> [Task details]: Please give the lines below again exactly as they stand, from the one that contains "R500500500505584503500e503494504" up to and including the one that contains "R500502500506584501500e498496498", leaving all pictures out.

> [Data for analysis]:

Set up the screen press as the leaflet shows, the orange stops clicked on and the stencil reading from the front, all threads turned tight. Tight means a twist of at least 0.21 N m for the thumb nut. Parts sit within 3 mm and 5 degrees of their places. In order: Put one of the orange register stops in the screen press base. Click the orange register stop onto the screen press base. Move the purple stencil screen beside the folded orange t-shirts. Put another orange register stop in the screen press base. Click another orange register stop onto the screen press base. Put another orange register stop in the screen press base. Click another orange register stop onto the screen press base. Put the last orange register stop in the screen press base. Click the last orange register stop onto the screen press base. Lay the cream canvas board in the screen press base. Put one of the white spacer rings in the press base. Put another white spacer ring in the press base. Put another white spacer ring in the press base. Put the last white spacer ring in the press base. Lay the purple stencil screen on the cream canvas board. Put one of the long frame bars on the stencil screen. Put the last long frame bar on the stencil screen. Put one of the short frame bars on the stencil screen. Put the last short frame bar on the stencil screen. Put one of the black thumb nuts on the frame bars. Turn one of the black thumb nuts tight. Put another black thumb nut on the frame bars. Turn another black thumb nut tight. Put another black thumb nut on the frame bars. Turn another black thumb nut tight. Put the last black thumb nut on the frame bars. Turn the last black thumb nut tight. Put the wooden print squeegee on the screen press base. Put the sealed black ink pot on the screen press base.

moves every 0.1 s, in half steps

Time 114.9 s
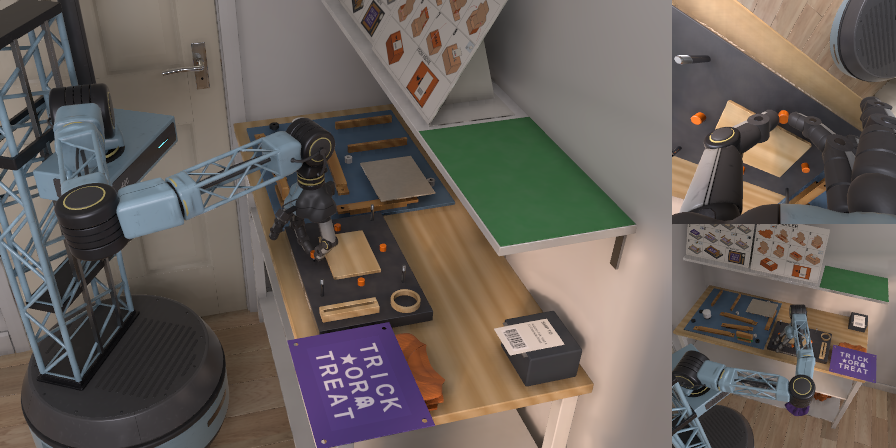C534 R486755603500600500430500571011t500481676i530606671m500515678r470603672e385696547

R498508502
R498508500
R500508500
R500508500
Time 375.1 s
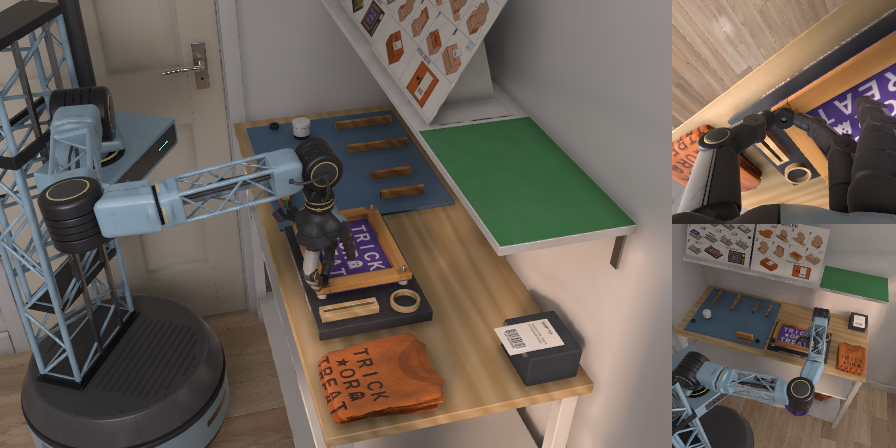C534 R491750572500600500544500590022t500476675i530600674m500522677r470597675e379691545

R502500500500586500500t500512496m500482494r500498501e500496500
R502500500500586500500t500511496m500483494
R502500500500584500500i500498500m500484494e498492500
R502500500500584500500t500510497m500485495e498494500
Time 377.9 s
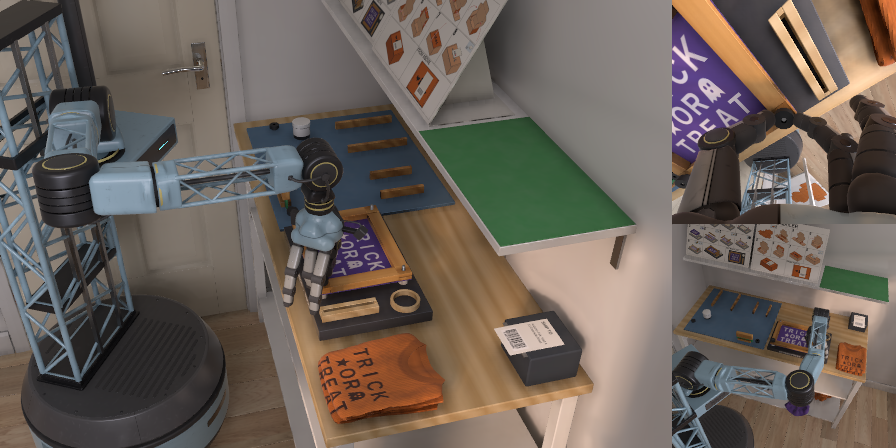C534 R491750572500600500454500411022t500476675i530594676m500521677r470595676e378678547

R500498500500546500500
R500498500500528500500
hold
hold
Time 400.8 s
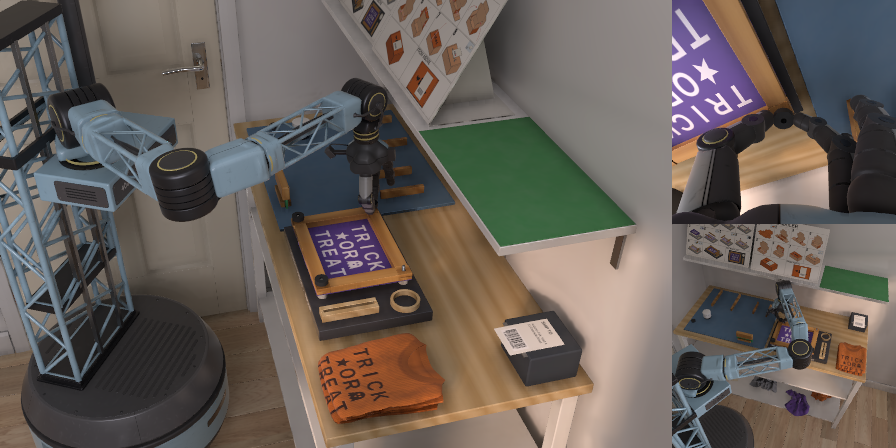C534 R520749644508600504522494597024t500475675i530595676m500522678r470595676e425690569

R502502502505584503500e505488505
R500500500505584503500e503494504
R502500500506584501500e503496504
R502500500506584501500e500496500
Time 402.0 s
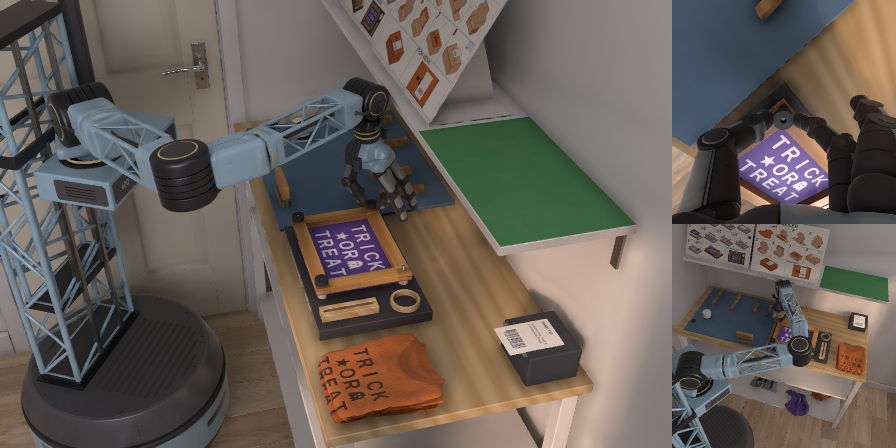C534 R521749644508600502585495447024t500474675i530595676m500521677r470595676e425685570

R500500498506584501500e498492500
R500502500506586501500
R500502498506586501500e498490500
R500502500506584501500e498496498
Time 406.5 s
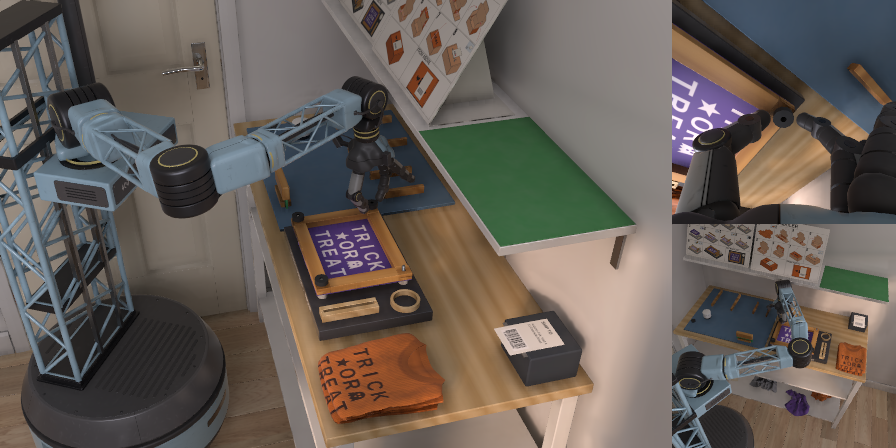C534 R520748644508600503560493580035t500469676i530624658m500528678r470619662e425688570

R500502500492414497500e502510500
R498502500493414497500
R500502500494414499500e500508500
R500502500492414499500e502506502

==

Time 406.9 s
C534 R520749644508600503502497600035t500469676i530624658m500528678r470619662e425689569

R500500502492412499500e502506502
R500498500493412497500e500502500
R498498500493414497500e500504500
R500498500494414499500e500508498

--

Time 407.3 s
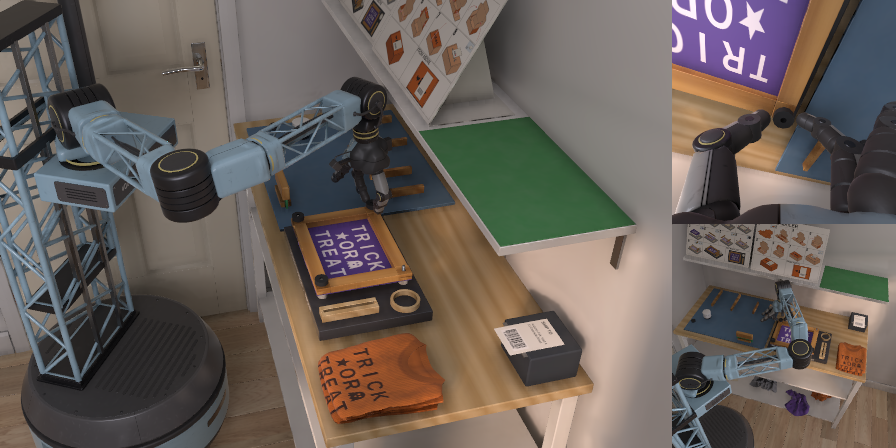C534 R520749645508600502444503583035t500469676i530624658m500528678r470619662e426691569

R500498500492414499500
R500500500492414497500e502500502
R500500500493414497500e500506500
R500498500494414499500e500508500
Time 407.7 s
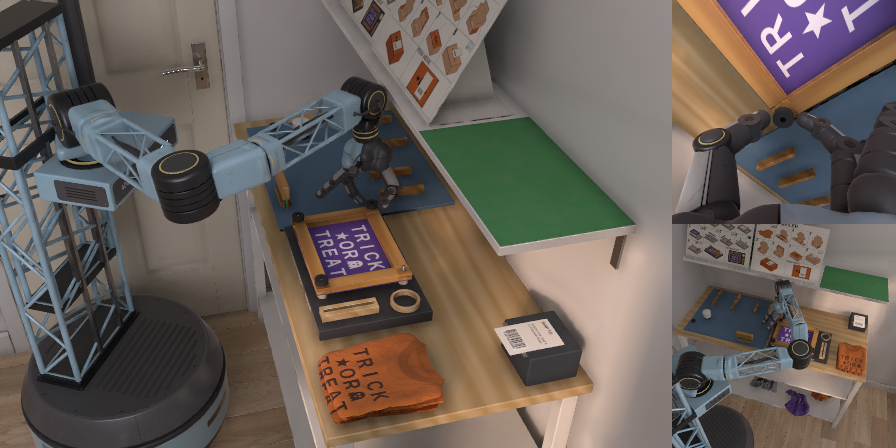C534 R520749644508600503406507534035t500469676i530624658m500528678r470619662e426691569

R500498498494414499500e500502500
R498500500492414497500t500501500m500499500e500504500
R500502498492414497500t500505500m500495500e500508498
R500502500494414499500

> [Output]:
R500500500505584503500e503494504
R502500500506584501500e503496504
R502500500506584501500e500496500
Time 402.0 s
C534 R521749644508600502585495447024t500474675i530595676m500521677r470595676e425685570

R500500498506584501500e498492500
R500502500506586501500
R500502498506586501500e498490500
R500502500506584501500e498496498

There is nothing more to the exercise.